EXAMPLE 53 N-Methyl-N-Phenyl-1-{3-[5-Chloro-2-(4-Chlorophenyl)-1-Methyl-1H-Indol-3-yl]-1-Oxopropyl}-4-Piperidinamine

[0184] Aqueous formaldehyde (37%, 80 μl) was added to a solution of N-Phenyl-1-{3- [5-chloro-2-(4-chlorophenyl)-1-methyl-1H-indol-3-yl]-1-oxopropyl}-4-piperidinamine (Example 37, 100 mg, 0.2 mmol) in acetonitrile and the mixture was stirred at room temperature for 15 min. Sodium cyanoborohydride (20 mg) was added and the pH was adjusted to 7.0 by the addition of acetic acid. The mixture was stirred at room temperature for 45 min., maintaining the pH at 7.0 by the addition of further acetic acid. The solvent was evaporated under reduced pressure and aqueous sodium hydrogen carbonate (saturated, 10 mL) and ethyl acetate (25 mL) were added. The layers were separated and the organic fraction was dried (MgSO4) and the solvent was evaporated under reduced pressure. The residue was purified by flash column chromatography on silica gel, eluting with hexane/EtOAc (80:20 increasing to 50:50) to give the title compound as a colorless foam (75 mg, 72%). 1H NMR (360 MHz, CDCl3) δ1.22-1.31 (1H, m), 1.46-1.76 (4H, m), 2.47-2.56 (3H, m), 2.66(3H, s), 2.87-2.94 (1H, m), 2.98-3.04 (2H, m), 3.54 (3H, s), 4.70-4.77 (1H, m), 6.71-6.79 (3H, m), 7.18-7.25 (4H, s), 7.31 (2H, d, J 6.5 Hz), 7.47 (2H, d, J 6.5 Hz), and 7.59 (1H, d, J 1.2 Hz). m/z (ES+) 520, 522 (M+1).

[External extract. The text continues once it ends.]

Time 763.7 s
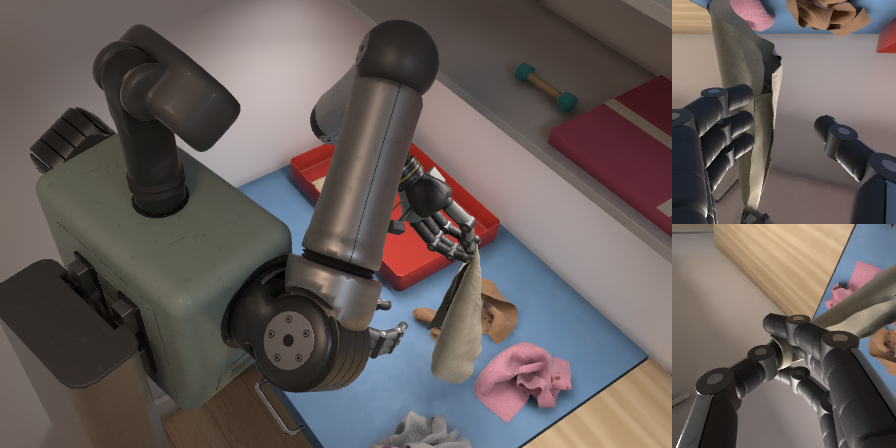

EXAMPLE 54 1-{3-[5-Chloro-2-(4-Chlorophenyl)-1-Methyl-1H-Indol-3-yl]Propyl}-4-(Phenylmethyl)-4-Piperidinol Hydrochloride

[0185] Sodium triacetoxyborohydride (292 mg, 1.35 mmol) was added to a mixture of 5-chloro-2-(4-chlorophenyl)-1-methyl-1H-indole-3-propanal (Description 23, 91 mg, 0.27 mmol), 4-(phenylmethyl)-4-piperidinol (54 mg, 0.27 mmol) and glacial acetic acid (77 μL, 1.35 mmol) in 1,2-dichloroethane (5 mL) and the mixture was stirred at room temperature for 2 h. Aqueous sodium hydrogen carbonate (saturated, 40 mL) was added and the mixture was extracted with ethyl acetate (2×40 mL). The combined organic fractions were washed with brine, dried (MgSO4) and the solvent was evaporated under reduced pressure. The residue was purified by flash column chromatography on silica gel, eluting with CH2Cl2/MeOH/NH3(Aq.) (120:8:1). The residue was dissolved in methanol, ethereal hydrogen chloride solution (1M) was added and the solvent was evaporated under reduced pressure. The residue was crystallized from ethyl acetate to give the title compound (46 mg, 31%). 1H NMR (360 MHz, DMSO-d6) δ1.51-1.55 (2H, m), 1.65-1.80 (2H, m) 1.82-1.96 (2H, m), 2.57-2.68 (2H, m), 2.70 (2H, s), 2.90-3.05 (4H, m), 3.54 (3H, s), 4.79 (1H, s), 7.18-7.28 (6H, m), 7.50 (3H, t, J 8.3 Hz), 7.60 (2H, d, J 8.5 Hz), 7.07 (1H, m), and 9.44 (1H, br s). m/z (ES+) 507, 509 (M+1).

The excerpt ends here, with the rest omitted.